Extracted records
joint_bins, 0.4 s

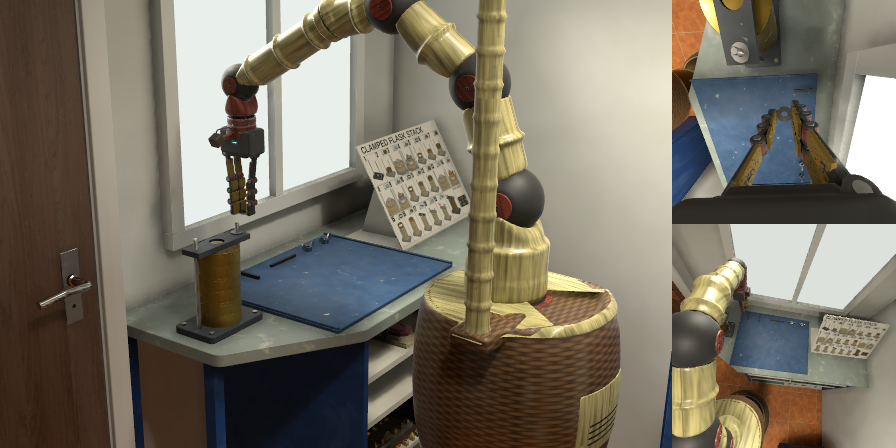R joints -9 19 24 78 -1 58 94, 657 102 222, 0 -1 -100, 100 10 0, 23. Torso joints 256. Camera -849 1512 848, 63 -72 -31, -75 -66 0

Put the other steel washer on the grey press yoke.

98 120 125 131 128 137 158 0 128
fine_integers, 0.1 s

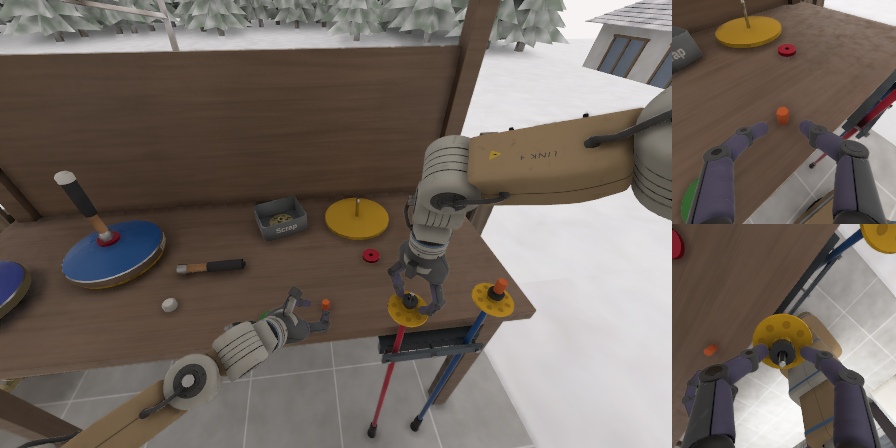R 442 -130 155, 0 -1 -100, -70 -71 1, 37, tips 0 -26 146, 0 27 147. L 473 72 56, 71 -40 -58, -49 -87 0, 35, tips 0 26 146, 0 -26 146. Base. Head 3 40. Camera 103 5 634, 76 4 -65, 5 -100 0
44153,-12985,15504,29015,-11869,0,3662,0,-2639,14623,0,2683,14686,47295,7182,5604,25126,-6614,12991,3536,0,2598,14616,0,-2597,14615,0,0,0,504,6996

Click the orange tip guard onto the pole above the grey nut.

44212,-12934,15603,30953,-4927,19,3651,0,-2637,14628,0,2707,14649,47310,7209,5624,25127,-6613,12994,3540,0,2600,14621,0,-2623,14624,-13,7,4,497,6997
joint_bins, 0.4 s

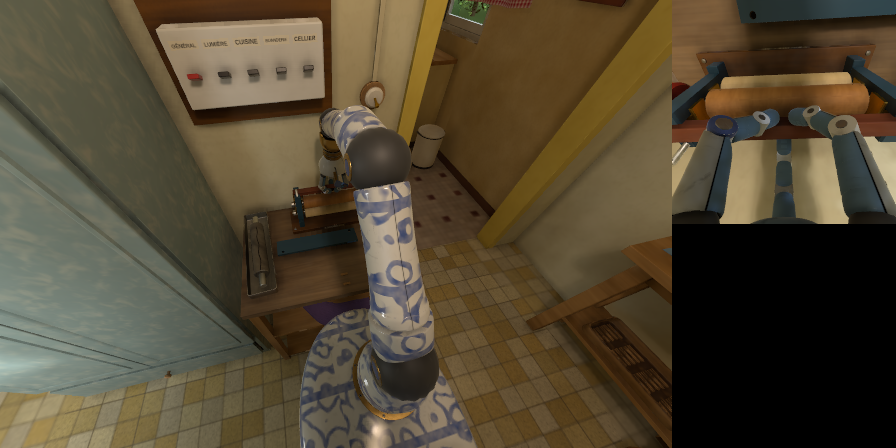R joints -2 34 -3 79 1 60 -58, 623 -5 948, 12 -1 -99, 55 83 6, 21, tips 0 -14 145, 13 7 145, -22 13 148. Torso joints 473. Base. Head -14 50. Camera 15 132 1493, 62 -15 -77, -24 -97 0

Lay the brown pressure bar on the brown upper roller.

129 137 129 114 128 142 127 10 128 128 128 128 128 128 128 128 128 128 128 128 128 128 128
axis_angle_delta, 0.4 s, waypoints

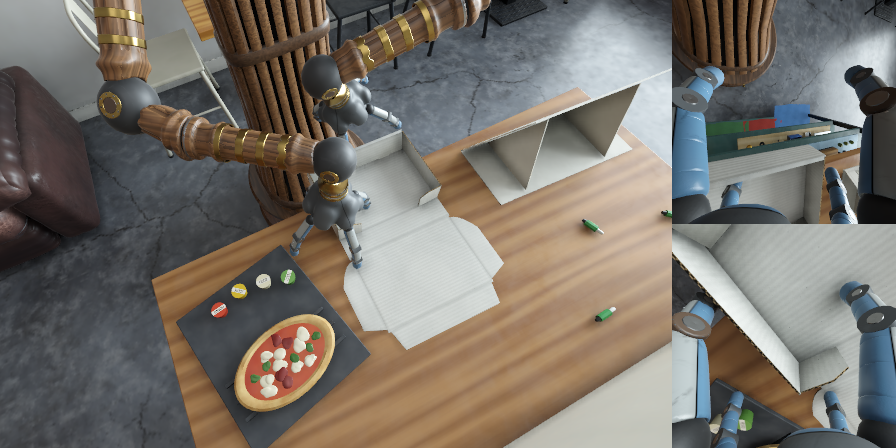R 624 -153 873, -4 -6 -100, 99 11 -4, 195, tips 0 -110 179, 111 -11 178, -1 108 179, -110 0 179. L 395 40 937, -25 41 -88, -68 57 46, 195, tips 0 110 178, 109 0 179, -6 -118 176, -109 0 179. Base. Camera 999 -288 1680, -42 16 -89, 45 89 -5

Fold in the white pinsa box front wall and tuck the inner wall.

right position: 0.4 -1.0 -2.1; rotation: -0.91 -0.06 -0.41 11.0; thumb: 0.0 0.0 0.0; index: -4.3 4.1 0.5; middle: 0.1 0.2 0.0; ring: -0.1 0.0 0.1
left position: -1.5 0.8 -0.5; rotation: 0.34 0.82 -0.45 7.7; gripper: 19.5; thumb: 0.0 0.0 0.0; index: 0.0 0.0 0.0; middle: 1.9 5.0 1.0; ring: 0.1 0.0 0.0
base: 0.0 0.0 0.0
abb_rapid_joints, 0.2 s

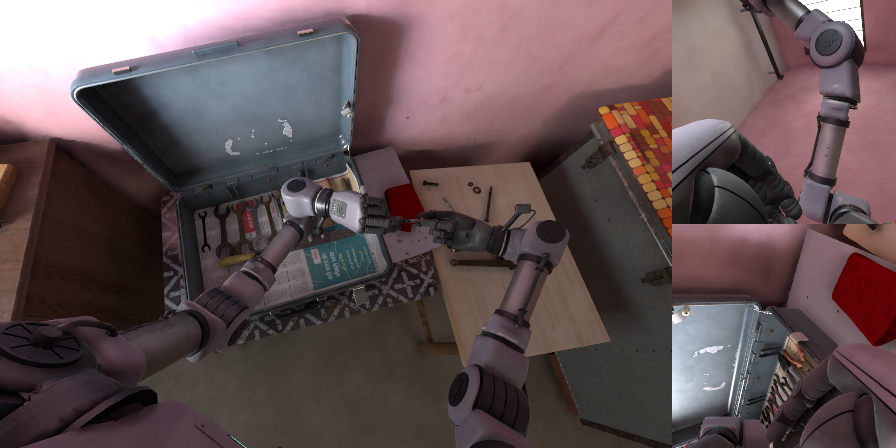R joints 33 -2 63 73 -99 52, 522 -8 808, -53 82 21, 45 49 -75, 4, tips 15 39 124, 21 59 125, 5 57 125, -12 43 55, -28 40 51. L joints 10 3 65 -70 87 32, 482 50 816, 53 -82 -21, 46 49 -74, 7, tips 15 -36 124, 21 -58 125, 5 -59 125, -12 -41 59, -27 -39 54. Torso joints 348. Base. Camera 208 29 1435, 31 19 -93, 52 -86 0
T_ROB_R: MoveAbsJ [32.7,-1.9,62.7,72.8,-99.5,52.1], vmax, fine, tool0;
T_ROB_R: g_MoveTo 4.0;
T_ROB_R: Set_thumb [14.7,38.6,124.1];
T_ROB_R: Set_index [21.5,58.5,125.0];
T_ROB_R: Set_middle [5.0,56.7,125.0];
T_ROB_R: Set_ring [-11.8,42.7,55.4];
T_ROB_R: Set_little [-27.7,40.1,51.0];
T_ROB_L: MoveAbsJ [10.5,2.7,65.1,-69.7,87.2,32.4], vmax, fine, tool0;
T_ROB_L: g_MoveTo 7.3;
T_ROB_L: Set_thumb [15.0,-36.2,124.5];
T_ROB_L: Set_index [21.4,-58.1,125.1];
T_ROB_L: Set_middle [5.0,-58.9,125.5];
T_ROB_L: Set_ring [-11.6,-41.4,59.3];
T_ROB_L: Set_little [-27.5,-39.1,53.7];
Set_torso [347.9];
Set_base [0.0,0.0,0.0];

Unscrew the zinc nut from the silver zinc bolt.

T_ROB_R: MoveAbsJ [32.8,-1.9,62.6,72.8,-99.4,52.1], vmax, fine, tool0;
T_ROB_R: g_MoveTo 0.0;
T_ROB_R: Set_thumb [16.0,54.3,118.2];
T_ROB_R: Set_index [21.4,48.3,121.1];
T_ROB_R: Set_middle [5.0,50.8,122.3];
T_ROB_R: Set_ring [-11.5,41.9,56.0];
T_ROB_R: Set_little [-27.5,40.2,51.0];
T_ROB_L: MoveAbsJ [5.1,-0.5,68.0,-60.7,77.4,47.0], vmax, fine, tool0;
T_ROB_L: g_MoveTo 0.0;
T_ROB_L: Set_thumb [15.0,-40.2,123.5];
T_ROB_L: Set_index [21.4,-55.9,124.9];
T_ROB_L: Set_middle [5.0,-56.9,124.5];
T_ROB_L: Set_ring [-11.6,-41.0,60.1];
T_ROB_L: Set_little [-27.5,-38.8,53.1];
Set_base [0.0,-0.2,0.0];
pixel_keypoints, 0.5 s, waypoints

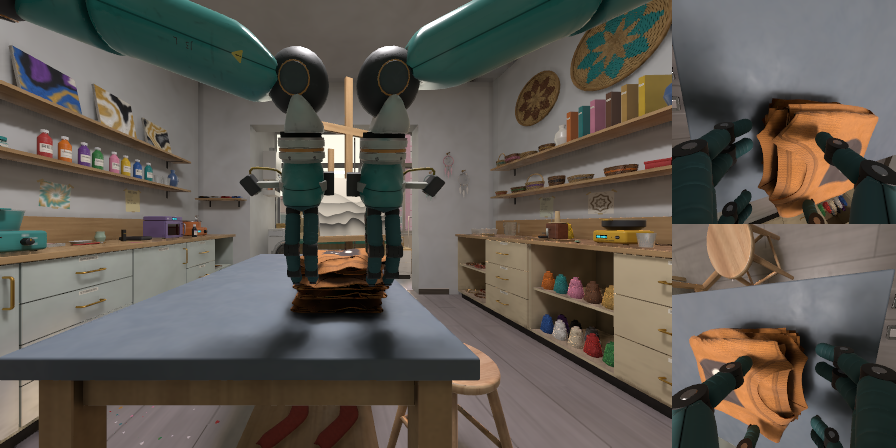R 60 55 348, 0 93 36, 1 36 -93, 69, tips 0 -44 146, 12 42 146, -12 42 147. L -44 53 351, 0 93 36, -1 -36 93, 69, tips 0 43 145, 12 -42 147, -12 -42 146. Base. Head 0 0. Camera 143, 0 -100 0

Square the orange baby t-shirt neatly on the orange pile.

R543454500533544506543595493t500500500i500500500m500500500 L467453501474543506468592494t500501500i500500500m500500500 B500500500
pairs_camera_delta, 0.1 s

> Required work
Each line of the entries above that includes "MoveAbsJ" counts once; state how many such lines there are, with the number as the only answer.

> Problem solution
4